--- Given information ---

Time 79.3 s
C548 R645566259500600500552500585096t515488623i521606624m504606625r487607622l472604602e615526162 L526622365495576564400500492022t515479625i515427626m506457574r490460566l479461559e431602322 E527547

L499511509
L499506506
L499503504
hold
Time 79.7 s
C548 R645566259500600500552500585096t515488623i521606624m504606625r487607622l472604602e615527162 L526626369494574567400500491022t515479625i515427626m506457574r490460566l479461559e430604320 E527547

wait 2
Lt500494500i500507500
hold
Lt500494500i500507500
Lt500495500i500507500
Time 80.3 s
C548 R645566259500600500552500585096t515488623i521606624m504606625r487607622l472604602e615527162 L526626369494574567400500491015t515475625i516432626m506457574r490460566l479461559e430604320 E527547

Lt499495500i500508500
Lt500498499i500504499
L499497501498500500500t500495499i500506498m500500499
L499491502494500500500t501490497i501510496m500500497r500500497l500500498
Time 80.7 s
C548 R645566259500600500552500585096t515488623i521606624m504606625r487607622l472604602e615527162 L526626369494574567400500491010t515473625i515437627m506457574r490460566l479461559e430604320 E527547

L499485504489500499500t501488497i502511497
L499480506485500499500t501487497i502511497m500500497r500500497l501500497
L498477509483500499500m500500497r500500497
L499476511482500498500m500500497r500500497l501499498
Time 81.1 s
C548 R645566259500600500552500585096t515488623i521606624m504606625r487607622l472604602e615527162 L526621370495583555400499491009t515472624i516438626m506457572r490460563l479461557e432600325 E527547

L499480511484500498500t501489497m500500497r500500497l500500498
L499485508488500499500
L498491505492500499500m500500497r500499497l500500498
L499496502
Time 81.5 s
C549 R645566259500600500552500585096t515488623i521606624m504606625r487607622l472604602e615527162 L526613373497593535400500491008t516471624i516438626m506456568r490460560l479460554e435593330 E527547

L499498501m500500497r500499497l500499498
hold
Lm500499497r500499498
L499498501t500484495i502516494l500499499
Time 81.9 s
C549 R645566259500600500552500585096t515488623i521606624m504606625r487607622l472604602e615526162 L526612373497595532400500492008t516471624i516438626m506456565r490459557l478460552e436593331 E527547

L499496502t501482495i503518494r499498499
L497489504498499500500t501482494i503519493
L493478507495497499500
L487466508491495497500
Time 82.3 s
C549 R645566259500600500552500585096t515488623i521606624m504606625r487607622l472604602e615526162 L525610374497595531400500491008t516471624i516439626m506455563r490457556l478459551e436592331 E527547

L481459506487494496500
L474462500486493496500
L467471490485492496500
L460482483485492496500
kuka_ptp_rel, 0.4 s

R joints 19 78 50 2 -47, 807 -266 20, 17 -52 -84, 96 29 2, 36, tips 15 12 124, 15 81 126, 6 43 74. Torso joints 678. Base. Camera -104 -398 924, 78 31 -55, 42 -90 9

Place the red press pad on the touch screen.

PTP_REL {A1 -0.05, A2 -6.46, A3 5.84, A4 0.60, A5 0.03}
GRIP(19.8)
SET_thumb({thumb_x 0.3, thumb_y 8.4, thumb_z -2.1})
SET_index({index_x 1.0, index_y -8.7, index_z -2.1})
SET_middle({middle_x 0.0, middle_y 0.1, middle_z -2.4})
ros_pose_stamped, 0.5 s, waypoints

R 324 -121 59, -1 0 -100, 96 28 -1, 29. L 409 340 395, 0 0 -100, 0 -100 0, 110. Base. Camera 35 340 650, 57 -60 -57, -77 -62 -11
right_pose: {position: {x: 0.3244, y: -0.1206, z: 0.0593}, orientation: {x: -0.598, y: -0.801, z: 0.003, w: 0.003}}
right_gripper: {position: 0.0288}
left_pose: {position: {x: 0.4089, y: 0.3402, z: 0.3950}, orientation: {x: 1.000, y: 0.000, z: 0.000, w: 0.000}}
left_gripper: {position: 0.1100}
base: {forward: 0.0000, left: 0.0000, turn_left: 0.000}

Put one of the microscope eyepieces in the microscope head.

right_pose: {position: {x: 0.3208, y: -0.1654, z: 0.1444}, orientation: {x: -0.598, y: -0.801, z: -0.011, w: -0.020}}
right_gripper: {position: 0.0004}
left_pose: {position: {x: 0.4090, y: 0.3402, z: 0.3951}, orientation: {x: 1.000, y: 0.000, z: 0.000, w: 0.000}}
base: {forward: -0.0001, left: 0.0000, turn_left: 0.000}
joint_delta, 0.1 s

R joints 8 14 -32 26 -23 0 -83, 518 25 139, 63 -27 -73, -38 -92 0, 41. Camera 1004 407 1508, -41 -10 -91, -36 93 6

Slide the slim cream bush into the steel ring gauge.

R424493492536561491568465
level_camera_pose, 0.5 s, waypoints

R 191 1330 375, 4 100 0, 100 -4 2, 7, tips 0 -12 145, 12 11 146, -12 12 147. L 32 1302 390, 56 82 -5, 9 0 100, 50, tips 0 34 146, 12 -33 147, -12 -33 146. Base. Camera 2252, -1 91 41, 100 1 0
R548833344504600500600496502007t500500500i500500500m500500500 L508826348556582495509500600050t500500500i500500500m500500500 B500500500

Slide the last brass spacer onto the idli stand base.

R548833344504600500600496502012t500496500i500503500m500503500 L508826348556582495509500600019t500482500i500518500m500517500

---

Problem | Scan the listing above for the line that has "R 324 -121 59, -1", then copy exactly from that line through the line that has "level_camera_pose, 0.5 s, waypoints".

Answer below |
R 324 -121 59, -1 0 -100, 96 28 -1, 29. L 409 340 395, 0 0 -100, 0 -100 0, 110. Base. Camera 35 340 650, 57 -60 -57, -77 -62 -11
right_pose: {position: {x: 0.3244, y: -0.1206, z: 0.0593}, orientation: {x: -0.598, y: -0.801, z: 0.003, w: 0.003}}
right_gripper: {position: 0.0288}
left_pose: {position: {x: 0.4089, y: 0.3402, z: 0.3950}, orientation: {x: 1.000, y: 0.000, z: 0.000, w: 0.000}}
left_gripper: {position: 0.1100}
base: {forward: 0.0000, left: 0.0000, turn_left: 0.000}

Put one of the microscope eyepieces in the microscope head.

right_pose: {position: {x: 0.3208, y: -0.1654, z: 0.1444}, orientation: {x: -0.598, y: -0.801, z: -0.011, w: -0.020}}
right_gripper: {position: 0.0004}
left_pose: {position: {x: 0.4090, y: 0.3402, z: 0.3951}, orientation: {x: 1.000, y: 0.000, z: 0.000, w: 0.000}}
base: {forward: -0.0001, left: 0.0000, turn_left: 0.000}
joint_delta, 0.1 s

R joints 8 14 -32 26 -23 0 -83, 518 25 139, 63 -27 -73, -38 -92 0, 41. Camera 1004 407 1508, -41 -10 -91, -36 93 6

Slide the slim cream bush into the steel ring gauge.

R424493492536561491568465
level_camera_pose, 0.5 s, waypoints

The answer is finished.